As the integration of (generative) AI technologies into news organisations continues apace, the need for robust, transparent, and consistent evaluation frameworks has become increasingly pressing. While the initial excitement and speculation around the transformative potential of these technologies has dominated the discourse, the hard realities of deploying these systems in high-stakes journalistic contexts are now coming into focus.

News teams are grappling with difficult questions around when, where and how to leverage AI-powered tools. What are the appropriate use cases? How can the accuracy, reliability and safety of AI-generated content be assured? What are the ethical considerations and potential unintended consequences that must be weighed? Crucially, many organisations lack clear, field-tested methodologies for systematically assessing the fitness of AI systems for various journalistic applications.

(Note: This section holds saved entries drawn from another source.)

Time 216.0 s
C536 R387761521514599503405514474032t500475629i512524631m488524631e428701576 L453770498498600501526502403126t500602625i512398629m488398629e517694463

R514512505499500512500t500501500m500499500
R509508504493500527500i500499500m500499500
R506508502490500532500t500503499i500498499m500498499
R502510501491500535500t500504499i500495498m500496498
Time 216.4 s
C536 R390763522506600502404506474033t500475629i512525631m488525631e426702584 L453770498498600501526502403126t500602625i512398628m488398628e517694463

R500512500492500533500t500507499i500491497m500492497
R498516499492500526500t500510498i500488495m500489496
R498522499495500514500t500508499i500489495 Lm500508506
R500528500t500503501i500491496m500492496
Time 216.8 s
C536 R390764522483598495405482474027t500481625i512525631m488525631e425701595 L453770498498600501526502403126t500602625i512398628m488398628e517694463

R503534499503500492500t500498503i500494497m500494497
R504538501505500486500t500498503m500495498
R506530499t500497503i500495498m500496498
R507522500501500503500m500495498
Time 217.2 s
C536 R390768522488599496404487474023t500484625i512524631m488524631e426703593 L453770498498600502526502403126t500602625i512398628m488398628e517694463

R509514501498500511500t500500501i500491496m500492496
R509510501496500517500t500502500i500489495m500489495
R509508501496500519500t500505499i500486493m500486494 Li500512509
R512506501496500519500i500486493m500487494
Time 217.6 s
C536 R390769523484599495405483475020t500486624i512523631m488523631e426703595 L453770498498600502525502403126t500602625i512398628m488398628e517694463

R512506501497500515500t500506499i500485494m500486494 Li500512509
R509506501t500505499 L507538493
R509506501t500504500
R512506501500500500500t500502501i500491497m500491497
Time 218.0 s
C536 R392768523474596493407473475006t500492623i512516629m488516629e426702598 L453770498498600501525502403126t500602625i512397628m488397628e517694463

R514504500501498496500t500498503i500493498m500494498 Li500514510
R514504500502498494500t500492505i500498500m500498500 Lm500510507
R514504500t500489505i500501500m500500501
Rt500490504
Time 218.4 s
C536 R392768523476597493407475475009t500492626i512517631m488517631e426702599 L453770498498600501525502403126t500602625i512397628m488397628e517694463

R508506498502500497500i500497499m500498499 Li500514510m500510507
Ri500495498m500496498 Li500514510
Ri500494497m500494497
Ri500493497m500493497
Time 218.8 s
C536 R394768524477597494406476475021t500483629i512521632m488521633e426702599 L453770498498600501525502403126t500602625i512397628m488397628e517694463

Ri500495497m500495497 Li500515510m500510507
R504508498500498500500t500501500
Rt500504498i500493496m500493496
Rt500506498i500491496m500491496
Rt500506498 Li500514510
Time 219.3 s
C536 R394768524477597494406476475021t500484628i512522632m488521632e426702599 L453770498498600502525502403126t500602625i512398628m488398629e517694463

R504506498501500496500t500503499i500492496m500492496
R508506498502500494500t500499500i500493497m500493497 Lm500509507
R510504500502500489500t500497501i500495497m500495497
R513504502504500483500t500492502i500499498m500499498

This panel will bring together four leading AI thinkers and practitioners from The New York Times, The Guardian and The Wall Street Journal to share insights, challenges and potential solutions from their organisation around the crucial task of evaluating AI technologies for newsroom deployment. We will explore frameworks for benchmarking AI systems across dimensions such as factual accuracy, editorial quality,  safety, and bias. We will also discuss the organisational processes, skill sets and resourcing required to sustain rigorous, ongoing evaluation efforts.

By shining a light on the difficulties and best practices in this space, this panel aims to catalyse a much-needed industry dialogue. Sharing stories of failure as well as success, we hope to equip other news organisations with ideas and inspiration to make thoughtful and responsible decisions about deploying AI technologies in their work.